Those hard-right rabblerousers infamously called feminists “feminazis”. Now the woke left calls them “Nazi-adjacent”. In both cases the low aim is to shame women into silence, to drive these uppity broads off the streets and back into the kitchen, presumably.

Posie and her allies are defending reason and freedom. They’re standing up for biological truth and the right of women to express themselves.

Their woke persecutors, meanwhile, are the foot soldiers of irrationalism. They fantasise that there are 72 genders and they clamour for the silencing of all who disagree.

Liberty or absurdity? I know which side I’m on.

Thank you Brendan.

Figures
Figures
March 24, 2023 1:45 pm

I’m not sure about these microbes in sewage claims. They were popular during the COVID panic, but there is no evidence that they proved a thing.

They prove that the germ theory is a lie is what they prove.

They also prove that the so-called “eradication” of diseases (like smallpox or polio or rinderpest) are abject lunacy. When the narrative is that the disease no longer exists, then we stop looking for the supposedly culpable germ and if we observe the symptoms in people we call it something else. If, however, the narrative changes and we want to find it again, then find it we will.

Now, given that I have provided an obvious reading of the facts I expect Dot and monty to jump up and down hysterically.
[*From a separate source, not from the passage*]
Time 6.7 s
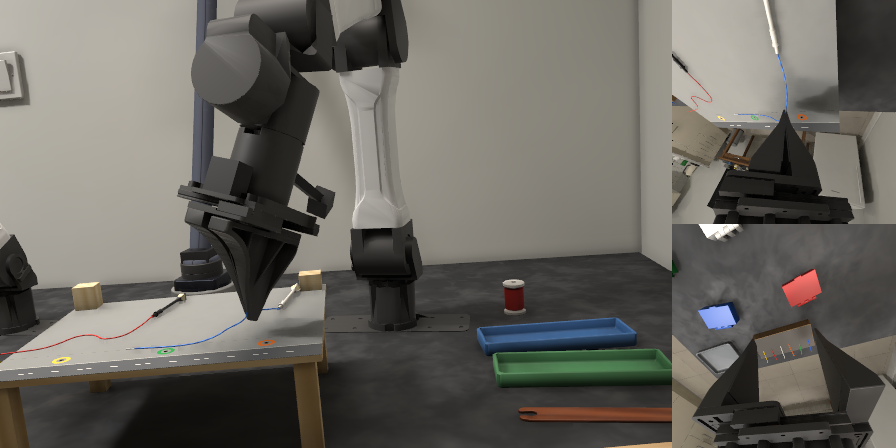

Monty will call me a conspiracy theorist and Dot will say that because bloodletting and miasma were wrong, the polio vaccine must work.

shatterzzz
March 24, 2023 1:51 pm

The minister for Indigenous Australians, Linda Burney, says an incident in which senator Lidia Thorpe was knocked to the ground, apparently by an Australian federal police officer, while protesting against an anti-trans rights rally was “disturbing and concerning”.

have to agree with the minister on this .. I was ‘concerned” she wasn’t back-slammed to the ground and pepper sprayed like an ordinary Oz would be and “disturbed” by the fact that this is the 2nd time in a fortnight she hasn’t been charged with incitement/disruption ..
Seems “troughers” aren’t held to the same behavioral standards as the vote-herd …!

Robert Sewell
March 24, 2023 1:53 pm

Wodger:

Nobody is equating Russia with the Soviet Union; there are continuities and discontinuities, not least among the discontinuities being the border changes since 1991 and the independence gained by the former Soviet republics.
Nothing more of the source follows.